MADRID.- La Academia Española de la Radio tiene previsto llevar a cabo una versión teatral de la versión radiofónica con la que Orson Welles atemorizó a medio Estados Unidos. Será retransmitida en directo, incluso por televisión.
Esta institución ha anunciado que quiere hacer coincidir el 30 de octubre, día en el que hace 70 años Orson Welles narró una aterrorizante invasión marciana con una revolucionaria versión de 'La guerra de los mundos', con el Día de la Radio en España.
Fue ese día de 1938 cuando un joven y casi desconocido Orson Welles ofreció, a través de la cadena de emisoras de la Columbia Broadcasting System (CBS), la conocida versión radiofónica de la obra de H.G. Wells, de la que ya se han hecho varias versiones cinematográficas, programas de radio y libros desde entonces.

Por un Día Mundial de la Radio

Además, la Academia ya inició, a principios de año, gestiones ante la UNESCO con el propósito de que Naciones Unidas establezcan el Día Mundial de la Radio el 30 de octubre.
La UNESCO, como organismo de las Naciones Unidas especializado en asuntos de cultura, ciencia y educación, puede proponer directamente a la Asamblea General de ONU iniciativas de este tipo para su aprobación definitiva.

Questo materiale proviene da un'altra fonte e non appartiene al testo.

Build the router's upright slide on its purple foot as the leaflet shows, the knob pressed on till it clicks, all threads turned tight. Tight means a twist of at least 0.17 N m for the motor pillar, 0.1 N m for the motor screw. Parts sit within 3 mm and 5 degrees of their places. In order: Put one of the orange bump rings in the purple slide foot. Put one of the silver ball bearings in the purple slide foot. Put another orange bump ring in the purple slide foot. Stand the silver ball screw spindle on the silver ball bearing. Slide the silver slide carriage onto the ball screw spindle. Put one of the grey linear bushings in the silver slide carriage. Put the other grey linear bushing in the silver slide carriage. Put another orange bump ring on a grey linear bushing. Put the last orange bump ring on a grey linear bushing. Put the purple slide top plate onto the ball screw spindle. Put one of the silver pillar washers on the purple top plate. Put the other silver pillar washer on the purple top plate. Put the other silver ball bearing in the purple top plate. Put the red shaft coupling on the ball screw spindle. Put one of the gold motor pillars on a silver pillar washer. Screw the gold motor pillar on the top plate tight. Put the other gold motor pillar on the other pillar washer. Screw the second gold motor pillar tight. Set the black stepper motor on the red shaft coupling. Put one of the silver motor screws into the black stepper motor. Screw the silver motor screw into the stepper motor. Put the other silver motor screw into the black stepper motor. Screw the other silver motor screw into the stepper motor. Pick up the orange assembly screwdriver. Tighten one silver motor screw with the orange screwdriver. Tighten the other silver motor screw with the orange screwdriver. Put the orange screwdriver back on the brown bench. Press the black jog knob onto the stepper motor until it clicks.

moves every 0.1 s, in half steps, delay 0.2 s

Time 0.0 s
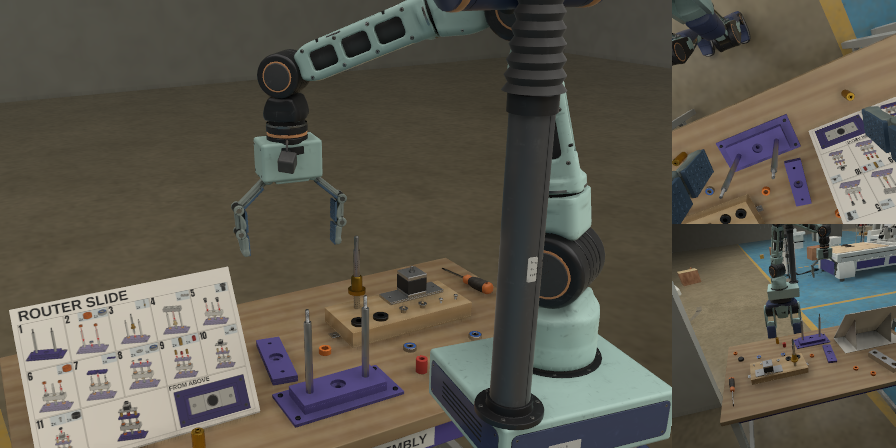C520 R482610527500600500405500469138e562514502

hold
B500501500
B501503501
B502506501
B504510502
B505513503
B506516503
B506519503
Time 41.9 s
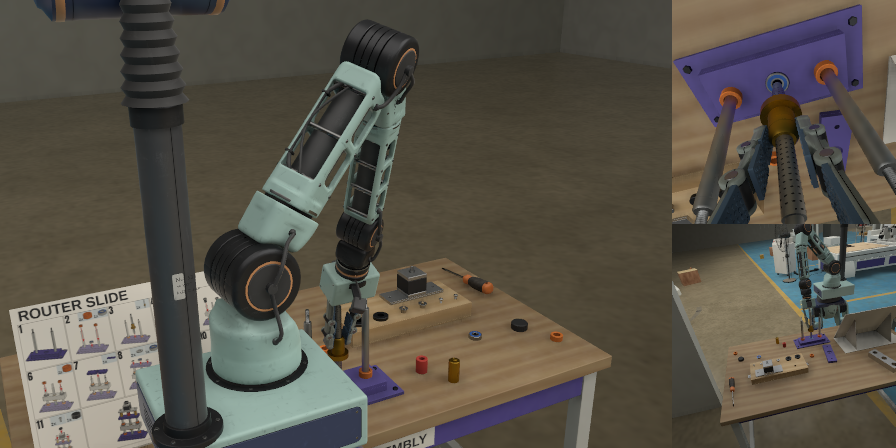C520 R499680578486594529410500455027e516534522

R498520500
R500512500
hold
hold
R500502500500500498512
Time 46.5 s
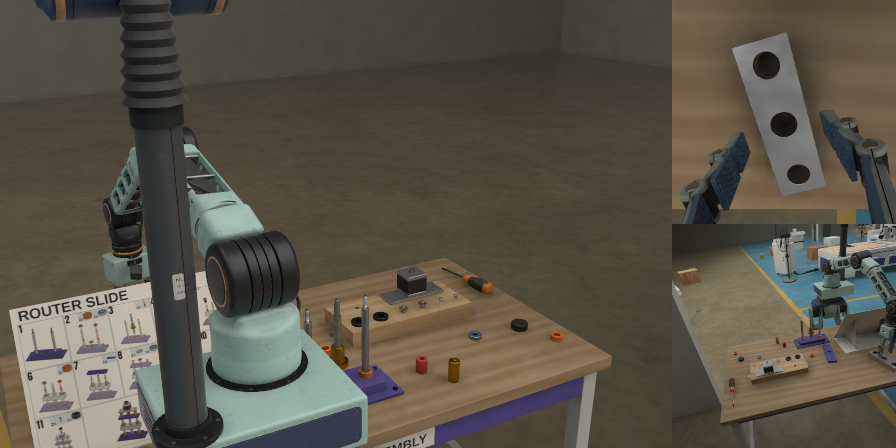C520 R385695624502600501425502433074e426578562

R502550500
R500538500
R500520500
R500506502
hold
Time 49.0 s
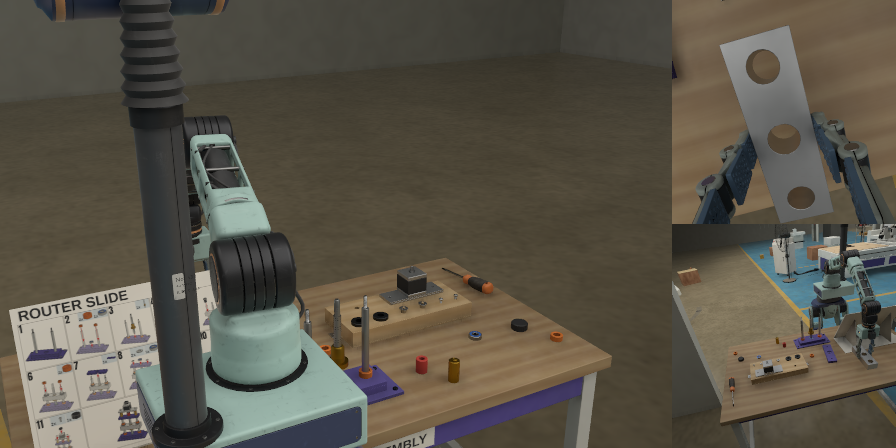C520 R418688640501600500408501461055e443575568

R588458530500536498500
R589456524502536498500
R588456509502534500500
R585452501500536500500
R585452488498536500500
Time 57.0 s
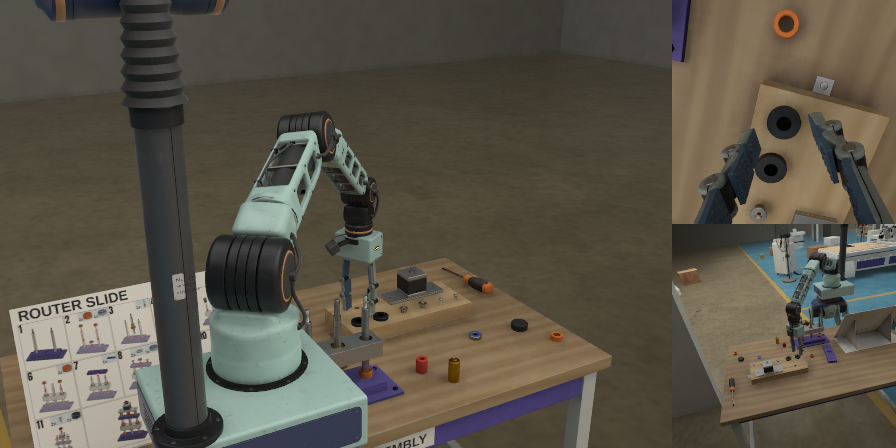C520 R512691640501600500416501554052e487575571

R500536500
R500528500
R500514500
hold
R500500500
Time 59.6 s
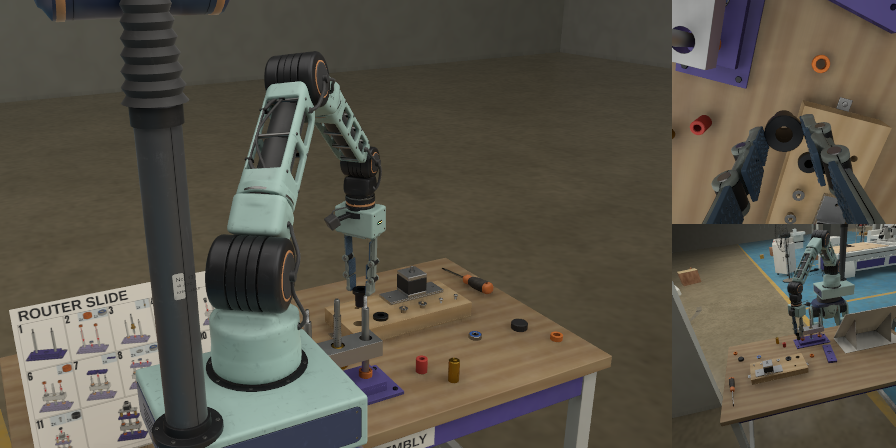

La Academia Española de la Radio, llevaba tiempo con esta idea, dado el vacío en el calendario de la ONU con respecto a la radio, no ocurriendo lo mismo con la televisión, que tiene establecido su día mundial el 21 de noviembre.
A la iniciativa se han adherido, hasta el momento, Radio Nacional de España, la Cadena Ser, Cadena COPE, Onda Cero, Onda Rambla, Punto Radio, Radio Intereconomía y Onda Madrid.

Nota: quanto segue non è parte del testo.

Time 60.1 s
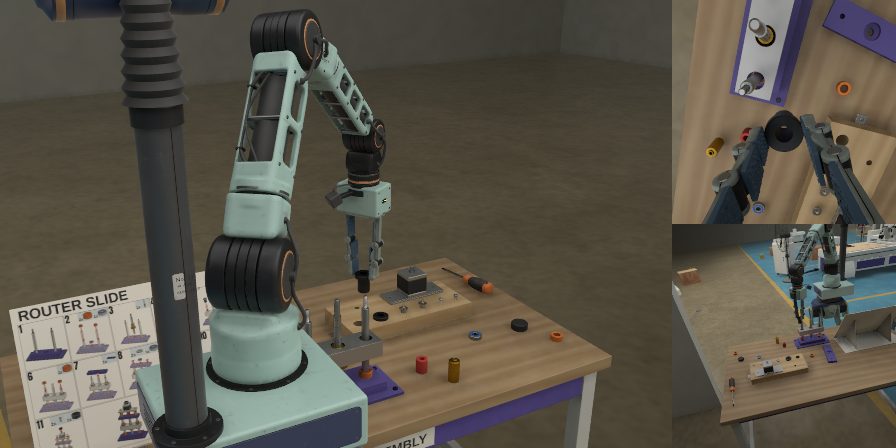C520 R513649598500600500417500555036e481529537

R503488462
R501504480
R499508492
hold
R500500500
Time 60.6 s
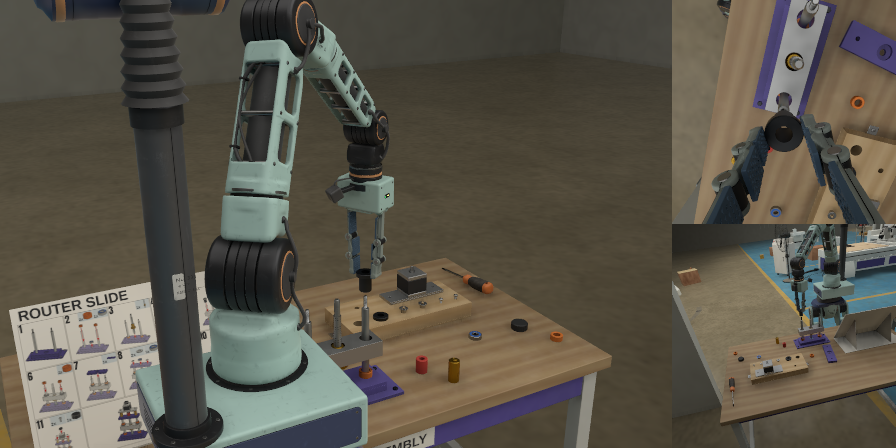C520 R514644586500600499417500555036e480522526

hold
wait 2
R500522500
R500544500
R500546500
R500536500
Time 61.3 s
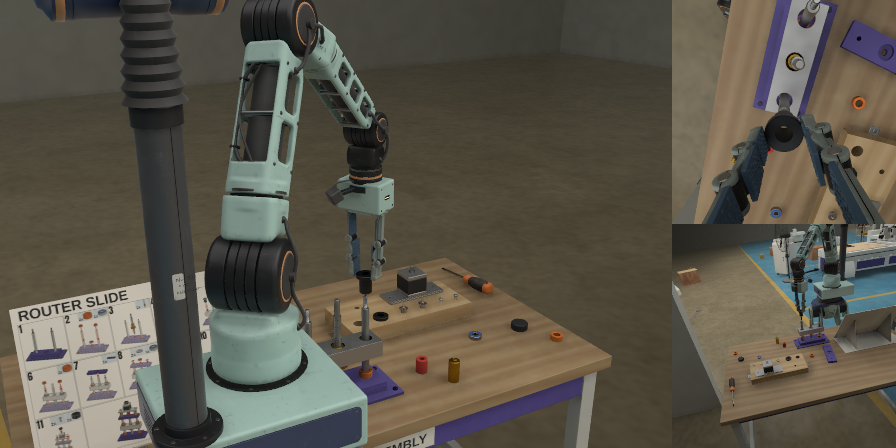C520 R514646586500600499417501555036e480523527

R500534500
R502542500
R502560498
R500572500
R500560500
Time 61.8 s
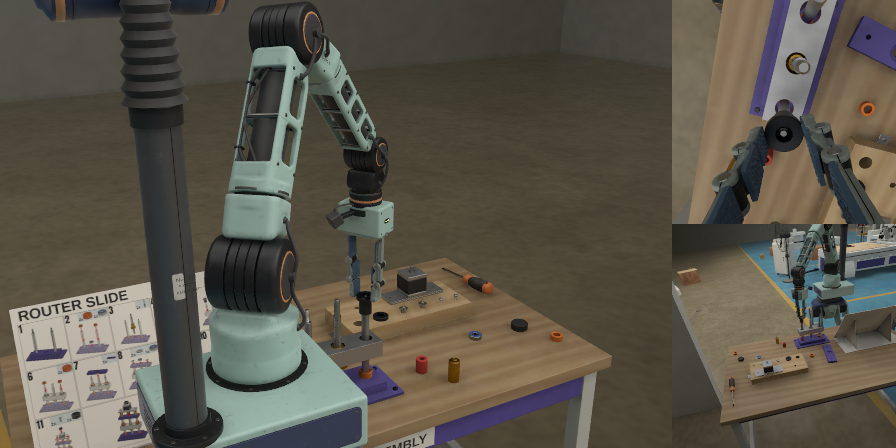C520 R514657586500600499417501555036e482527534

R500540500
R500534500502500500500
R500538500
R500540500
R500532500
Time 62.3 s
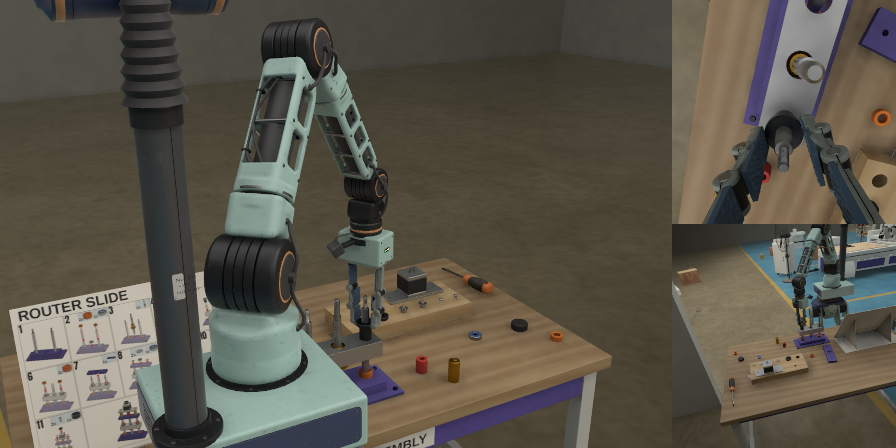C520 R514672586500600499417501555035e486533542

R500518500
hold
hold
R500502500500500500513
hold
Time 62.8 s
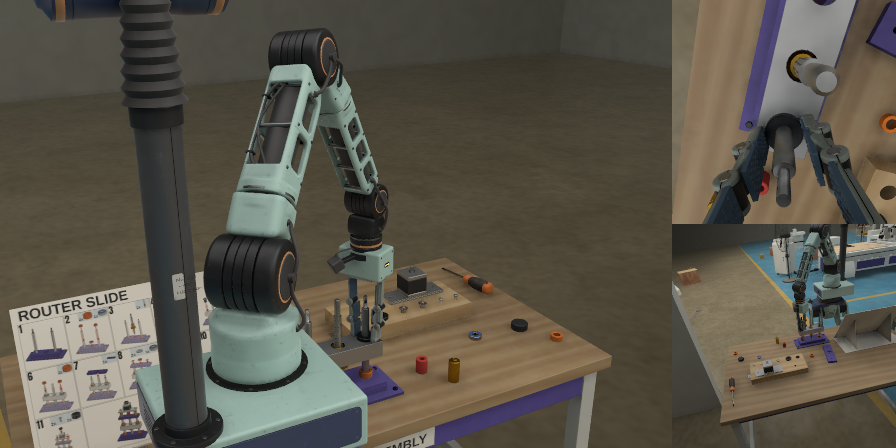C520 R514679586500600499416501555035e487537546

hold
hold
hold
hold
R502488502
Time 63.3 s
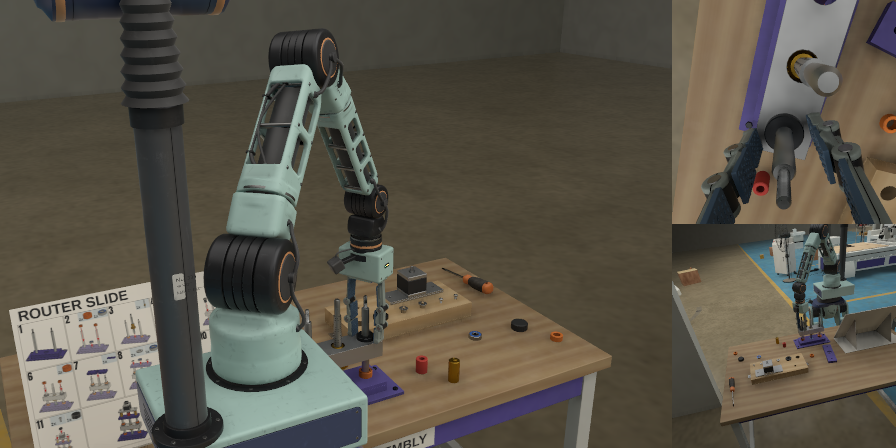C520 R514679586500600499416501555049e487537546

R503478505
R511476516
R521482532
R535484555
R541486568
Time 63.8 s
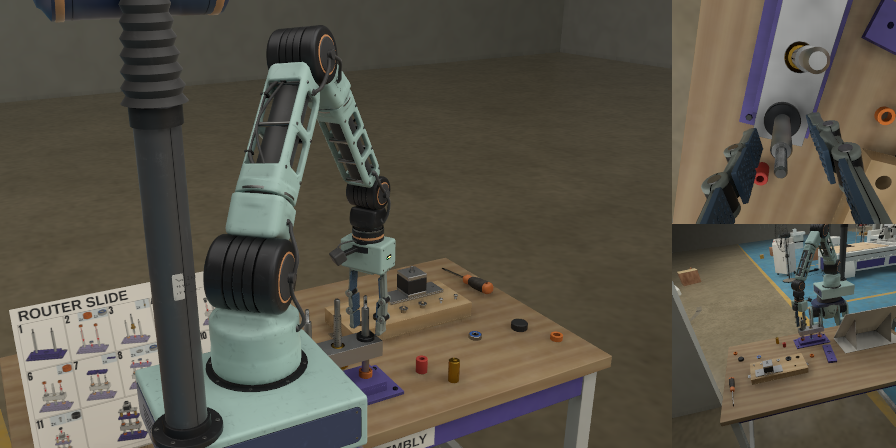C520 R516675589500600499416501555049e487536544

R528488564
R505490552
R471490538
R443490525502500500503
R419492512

Asimismo, también la respaldan el Ministerio de Asuntos Exteriores a través de la Comisión Española de Cooperación con la UNESCO, el Gobierno de la Rioja, Centro UNESCO de Castilla-La Mancha y la Universidad Villanueva, entre otros.

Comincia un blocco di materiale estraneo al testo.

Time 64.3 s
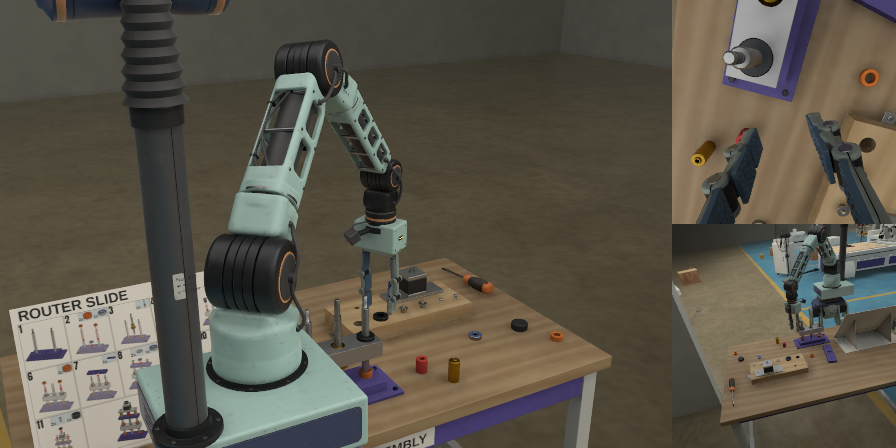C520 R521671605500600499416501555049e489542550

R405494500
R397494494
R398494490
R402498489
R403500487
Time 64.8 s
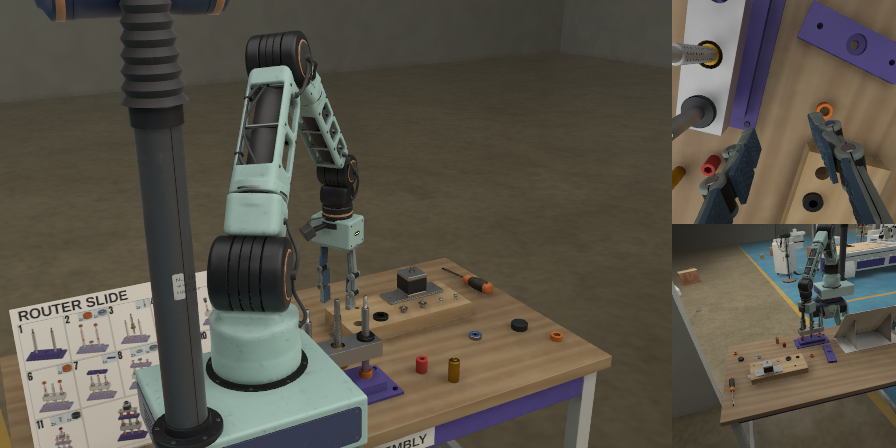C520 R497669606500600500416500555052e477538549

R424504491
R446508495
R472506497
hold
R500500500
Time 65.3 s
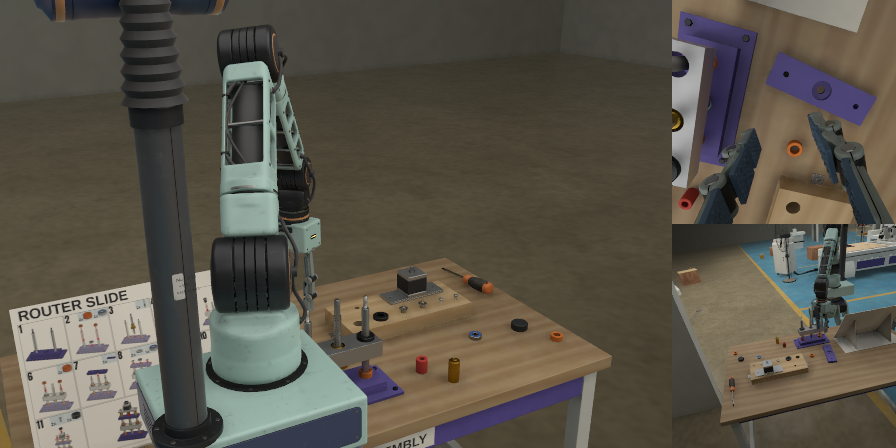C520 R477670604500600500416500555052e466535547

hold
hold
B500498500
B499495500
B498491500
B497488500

A proposito di Guerra dei mondi, che qui su RP è stato - evidentemente - già citato, voglio raccontare di una bella iniziativa nata in modo spontaneo tra i numerosi forum dedicati agli ascoltatori dei programmi radiotelevisivi della RAI. Me l'ha segnalata una mia nuova lettrice capitata sul mio blog attraverso un google su Giovannino Guareschi. mariu ("con le minuscole, senza accento sulla u," sottolinea lei anche se l'accento è presente nel nick che la designa nel social network RAI) è il telematico nom de plume utilizzato da una filosofa che dedica parecchio tempo all'ascolto delle trasmissioni culturali, raccogliendo e archiviando podcast e registrazioni. E proprio allo scambio di questi materiali sono dedicati i thread di I nostri podcast, il forum di RAI Radio 3. Dove un gruppo di ascoltatori, tra cui mariu, mette a disposizione di tutti, attraverso alcuni servizi di file hosting gratuiti, le registrazioni digitali di programmi RAI non più reperibili tra i podcast ufficiali, che come sapete hanno una scadenza temporale. Un archivio nato dal basso, partecipativo, che mi sembra molto bello e intelligente.
E che c'entra Orson Welles? C'entra eccome perché proprio grazie a uno dei quasi 1.300 post di mariu (pensate a quante trasmissioni sono state archiviate e segnalate in poco più di 15 mesi di frequentazione del forum) ho trovato le cinque puntate di Radio Welles, un programma realizzato da Gianfranco Giagni per il Terzo Anello di Radio 3 nell'ottobre del 2005 e andato in onda, guarda caso, poco prima che Radiopassioni facesse il suo debutto su Blogspot. Negli interstizi delle cyberconversazioni (notturne, da bravi radioappassionati) con mariu si nascondono coincidenze come questa, per cui le spetta un ringraziamento davvero speciale. E l'espressione della speranza di poter collaborare in futuro con una persona che sembra avere moltissime cose da dire ma inspiegabilmente sostiene di non avere ancora un suo specifico spazio nella blogosfera. Parlaci d'amore per la cultura, mariu.